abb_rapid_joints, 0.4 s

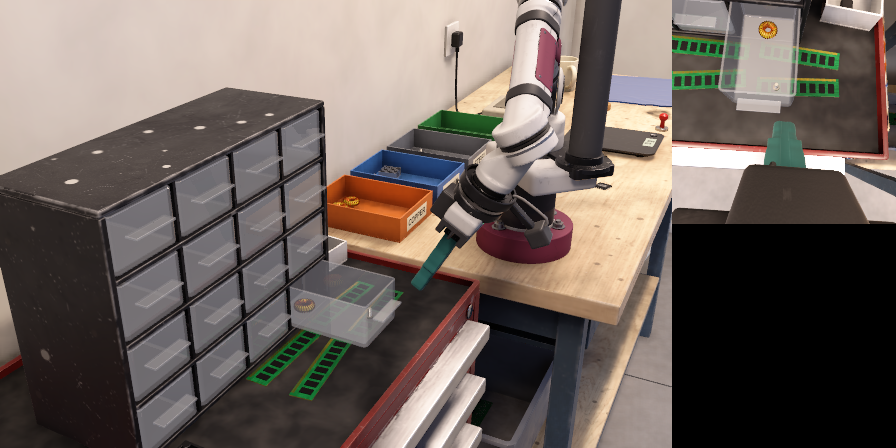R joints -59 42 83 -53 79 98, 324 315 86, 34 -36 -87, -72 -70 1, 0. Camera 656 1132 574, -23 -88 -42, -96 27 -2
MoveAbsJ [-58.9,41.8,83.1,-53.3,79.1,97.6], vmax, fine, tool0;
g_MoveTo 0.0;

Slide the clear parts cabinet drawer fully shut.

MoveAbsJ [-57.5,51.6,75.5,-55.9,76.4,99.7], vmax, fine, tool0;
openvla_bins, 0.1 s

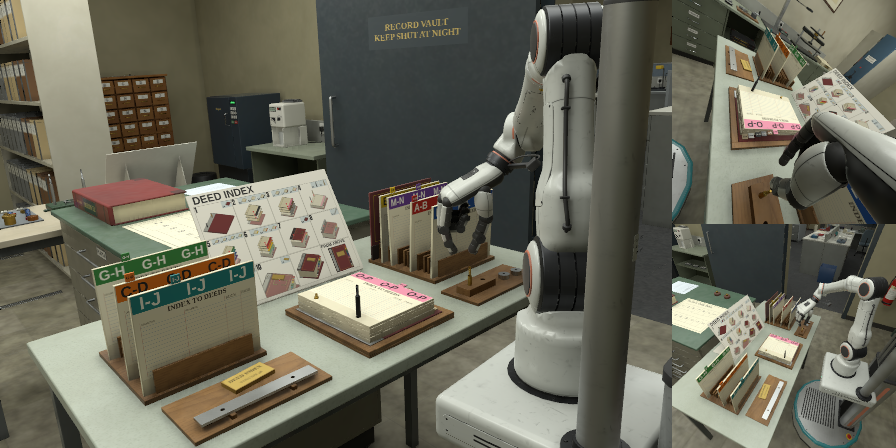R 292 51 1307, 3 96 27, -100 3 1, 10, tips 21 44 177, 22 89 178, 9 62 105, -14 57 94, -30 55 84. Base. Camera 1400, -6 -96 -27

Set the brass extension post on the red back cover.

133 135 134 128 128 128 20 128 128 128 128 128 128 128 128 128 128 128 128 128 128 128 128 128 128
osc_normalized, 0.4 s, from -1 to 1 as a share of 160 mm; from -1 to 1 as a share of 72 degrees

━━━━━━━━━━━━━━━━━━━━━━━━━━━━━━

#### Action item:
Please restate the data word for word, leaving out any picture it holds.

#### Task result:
abb_rapid_joints, 0.4 s

R joints -59 42 83 -53 79 98, 324 315 86, 34 -36 -87, -72 -70 1, 0. Camera 656 1132 574, -23 -88 -42, -96 27 -2
MoveAbsJ [-58.9,41.8,83.1,-53.3,79.1,97.6], vmax, fine, tool0;
g_MoveTo 0.0;

Slide the clear parts cabinet drawer fully shut.

MoveAbsJ [-57.5,51.6,75.5,-55.9,76.4,99.7], vmax, fine, tool0;
openvla_bins, 0.1 s

R 292 51 1307, 3 96 27, -100 3 1, 10, tips 21 44 177, 22 89 178, 9 62 105, -14 57 94, -30 55 84. Base. Camera 1400, -6 -96 -27

Set the brass extension post on the red back cover.

133 135 134 128 128 128 20 128 128 128 128 128 128 128 128 128 128 128 128 128 128 128 128 128 128
osc_normalized, 0.4 s, from -1 to 1 as a share of 160 mm; from -1 to 1 as a share of 72 degrees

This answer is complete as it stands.